The Congress failed to snatch the chair from Shivraj Singh Chauhan in Madhya Pradesh because it did not provide an alternative. It provided alternatives — Digvijay Singh, Sudheesh Pachauri and Kamal Nath. Any one of these could become the chief minister if Congress won. The voters chose to stick with Shivraj Singh Chauhan, whom they were only discovering and who came up as earnest. He also reflects change from the old-world politics of the relics like Kailash Joshi and Sundar Lal Patwa. People want real change, not just a change of face. Look at Uma Bharti. She may be out of BJP, but she was more of the same. And far more cantankerous!

Walk The Talk
Years of Congress rule in Madhya Pradesh (which then included Chhattisgarh) had failed to take the state out of the category called BIMARU (Bihar-Madhya Pradesh-Rajasthan-Uttar Pradesh). It’s not that Shivraj Singh has worked any miracles since he took over as the third choice of the Bharatiya Janata Party in five years (Uma Bharati and Babulal Gaur preceded him). But Shivraj Singh was a breath of fresh air in a party rotting in the constant in-fighting and ill-will thereof. He was different and pretty unheard of outside his state, though he was a central minister during the NDA regime. He was not larger than life, so he got to work immediately. When the time came to seek votes, he went to the people of Madhya Pradesh with what he had done, which was very little. But that very little marked his sincerity. He was rewarded.
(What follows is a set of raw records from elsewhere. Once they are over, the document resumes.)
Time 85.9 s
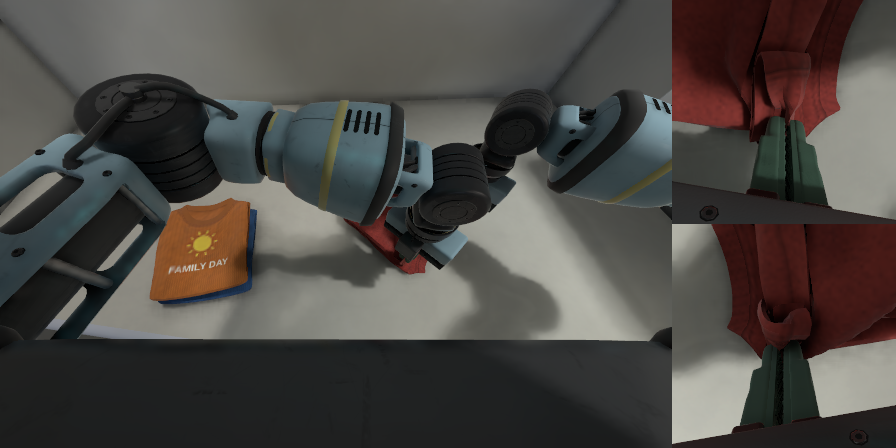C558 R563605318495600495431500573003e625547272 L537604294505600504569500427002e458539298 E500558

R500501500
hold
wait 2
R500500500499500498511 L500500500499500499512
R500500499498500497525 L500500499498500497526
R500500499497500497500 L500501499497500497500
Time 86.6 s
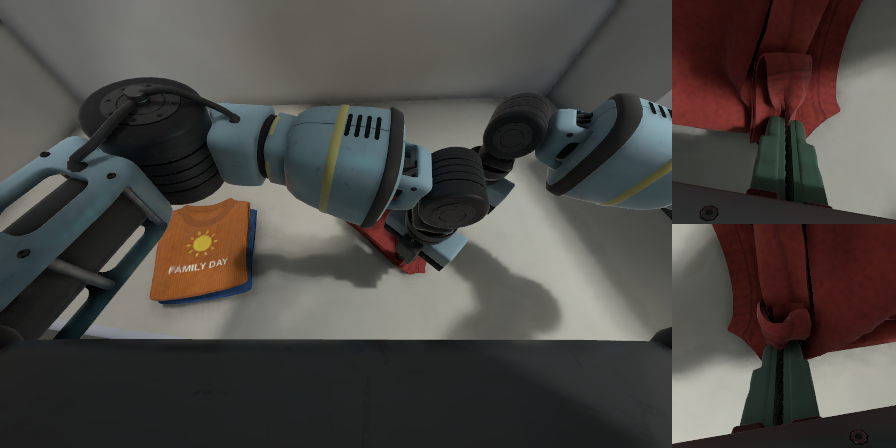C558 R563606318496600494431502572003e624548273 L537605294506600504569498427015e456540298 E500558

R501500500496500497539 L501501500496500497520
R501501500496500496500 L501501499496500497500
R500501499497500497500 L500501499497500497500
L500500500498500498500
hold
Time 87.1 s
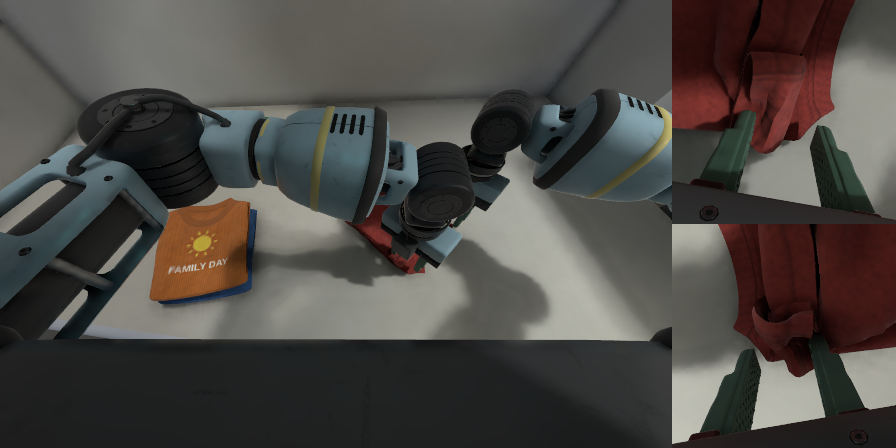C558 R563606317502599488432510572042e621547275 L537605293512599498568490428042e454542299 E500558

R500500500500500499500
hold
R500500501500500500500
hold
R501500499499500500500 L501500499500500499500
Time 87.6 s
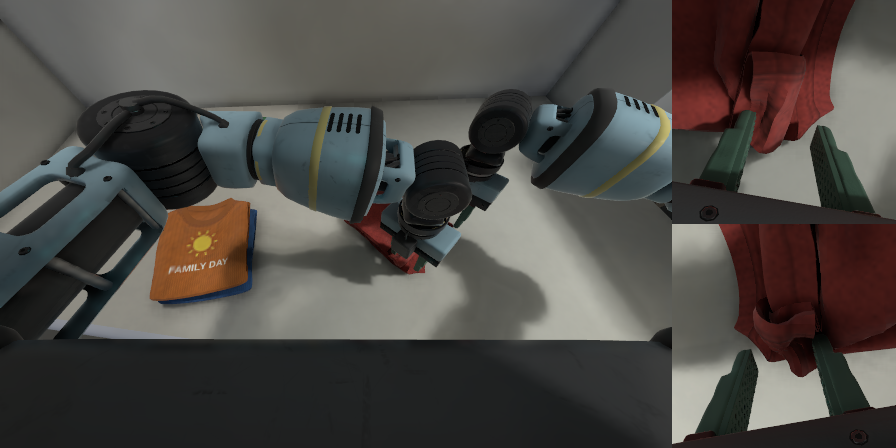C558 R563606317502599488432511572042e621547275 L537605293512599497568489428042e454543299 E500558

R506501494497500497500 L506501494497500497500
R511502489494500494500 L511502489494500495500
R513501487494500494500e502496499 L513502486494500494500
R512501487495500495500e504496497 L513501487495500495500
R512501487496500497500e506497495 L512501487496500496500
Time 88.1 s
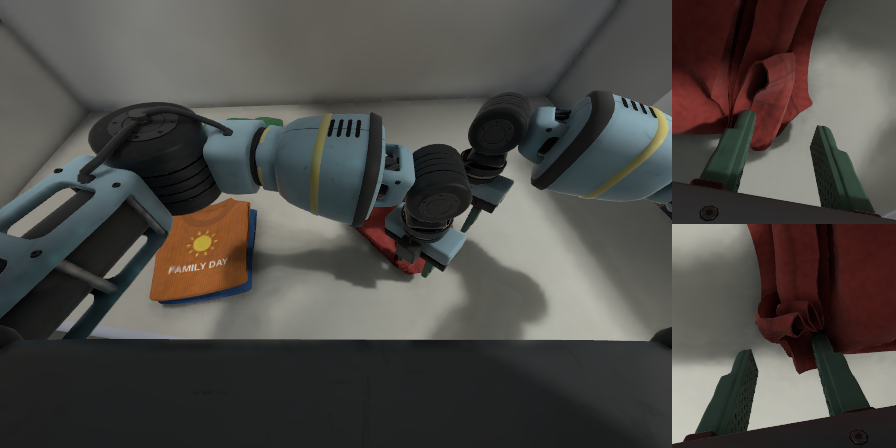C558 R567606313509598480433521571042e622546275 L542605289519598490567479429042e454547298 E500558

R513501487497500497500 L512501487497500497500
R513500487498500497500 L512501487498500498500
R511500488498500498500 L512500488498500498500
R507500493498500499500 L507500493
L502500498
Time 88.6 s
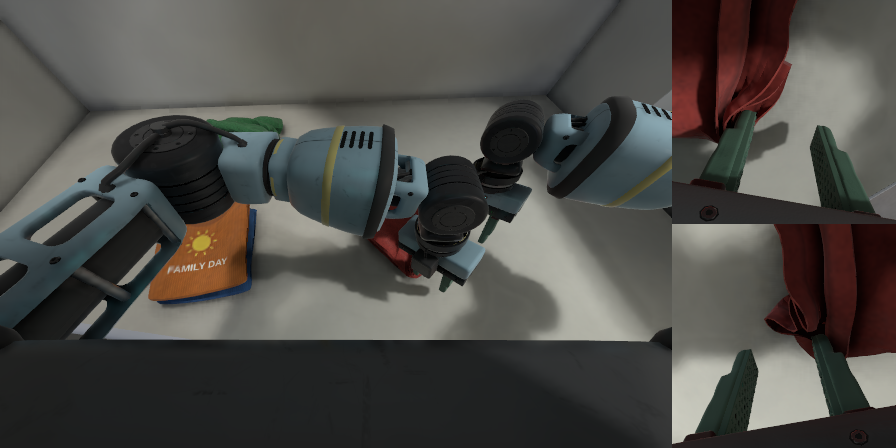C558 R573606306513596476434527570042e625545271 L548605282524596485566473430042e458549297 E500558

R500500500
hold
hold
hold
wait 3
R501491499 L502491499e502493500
Compared to him Sheila Dikshit has done a lot of visible work in the last 10 years. Delhi’s air is cleaner, there are more flyovers, then there is the Metro, which will soon be the largest network of its kind in the world. The Bhagidari scheme is not only a popular buzzword but it works. A lot of babu work has now been shifted to the electronic route and it has brought corruption levels down. Sheila Dikshit comes out as an honest and earnest politician. She is pretty much clear of sleaze, something Vasundahara Raje in Rajasthan is not. Her regime was seen as corrupt. She was seen as tolerating all the misdeeds that her ministers and babus committed. People have little tolerance for corruption. People were thinking about development and a clean government while she went about talking of terrorism.

The Mumbai Message
That brings us to the shock and horror of Mumbai that both Vijay Kumar Malhotra in Delhi and Vasundhara Raje in Rajasthan attempted to encash in this election. It backfired and how! These leaders miscalculated the anger in Mumbai and over Mumbai. You don’t need to be a political analyst to understand that the anger was against politicians in general. It was not about BJP or Congress. The angry outpourings were against the political system and not a party. The fact that a commercial featuring Vasundhara ranting against terrorism was repeated ad nauseam on TV channels only made things worse. It was disgusting to hear her while the encounters were on in Mumbai. No body in her party had the good sense to take it off air, because the bad sense of vote-greed prevailed. Look who has the egg on her face now!

The result of the so-called semi-finals is a clear signal to the political class: People dislike politics over dead bodies. They want action against perpetrators of terror and more protection for the common man, but empty promises won’t do. Get specific. People want more development and less corruption. They do want change but not for the sake of it. Ready for the finals?

1 comment:

Unknown said...

Its been well established after the assembly election results that voters do percieve terrorism as a national issue and do not hold any particular party responsible for attacks. (though Manmohan singh government has been seen as a soft leader while tackling terrorism.)
Had this been so, congress would have been completely wiped out from Delhi.
For the greater interest of India's security, all the parties need to sit together and take a final call on the issue, which concern us all at all levels.